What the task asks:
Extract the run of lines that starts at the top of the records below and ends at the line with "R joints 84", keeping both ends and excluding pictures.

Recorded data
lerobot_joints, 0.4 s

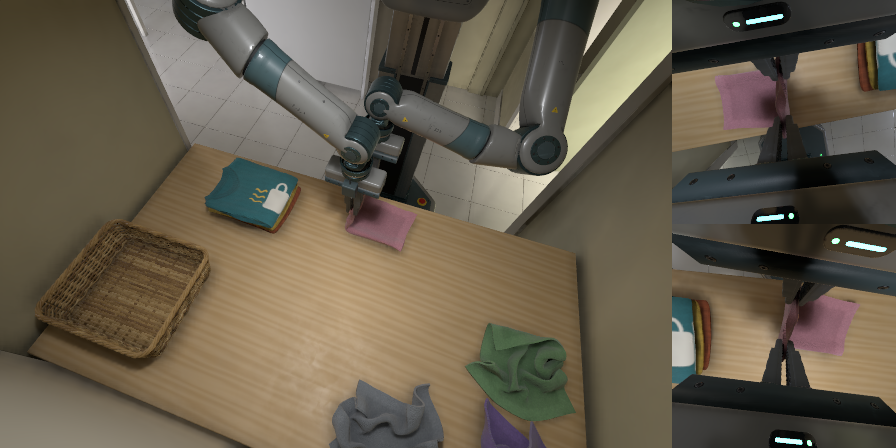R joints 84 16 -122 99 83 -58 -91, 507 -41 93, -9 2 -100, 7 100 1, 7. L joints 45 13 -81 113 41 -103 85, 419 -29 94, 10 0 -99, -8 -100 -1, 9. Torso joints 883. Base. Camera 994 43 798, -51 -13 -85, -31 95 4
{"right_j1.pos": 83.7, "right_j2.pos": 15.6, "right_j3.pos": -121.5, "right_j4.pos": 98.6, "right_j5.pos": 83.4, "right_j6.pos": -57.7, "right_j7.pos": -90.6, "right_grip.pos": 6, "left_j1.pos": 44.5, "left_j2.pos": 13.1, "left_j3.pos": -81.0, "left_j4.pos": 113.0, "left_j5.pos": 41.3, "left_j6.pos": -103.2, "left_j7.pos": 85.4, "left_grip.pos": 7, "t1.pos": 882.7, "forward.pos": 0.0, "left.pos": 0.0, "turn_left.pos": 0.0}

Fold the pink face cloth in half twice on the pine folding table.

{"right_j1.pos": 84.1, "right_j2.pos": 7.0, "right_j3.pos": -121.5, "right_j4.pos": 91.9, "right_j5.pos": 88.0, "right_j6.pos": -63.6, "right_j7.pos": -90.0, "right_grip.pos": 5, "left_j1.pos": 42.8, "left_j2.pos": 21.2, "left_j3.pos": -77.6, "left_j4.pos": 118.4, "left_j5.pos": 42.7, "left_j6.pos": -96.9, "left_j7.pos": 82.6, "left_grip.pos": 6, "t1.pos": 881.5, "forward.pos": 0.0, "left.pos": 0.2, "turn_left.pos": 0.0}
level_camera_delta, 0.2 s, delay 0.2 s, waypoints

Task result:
lerobot_joints, 0.4 s

R joints 84 16 -122 99 83 -58 -91, 507 -41 93, -9 2 -100, 7 100 1, 7. L joints 45 13 -81 113 41 -103 85, 419 -29 94, 10 0 -99, -8 -100 -1, 9. Torso joints 883. Base. Camera 994 43 798, -51 -13 -85, -31 95 4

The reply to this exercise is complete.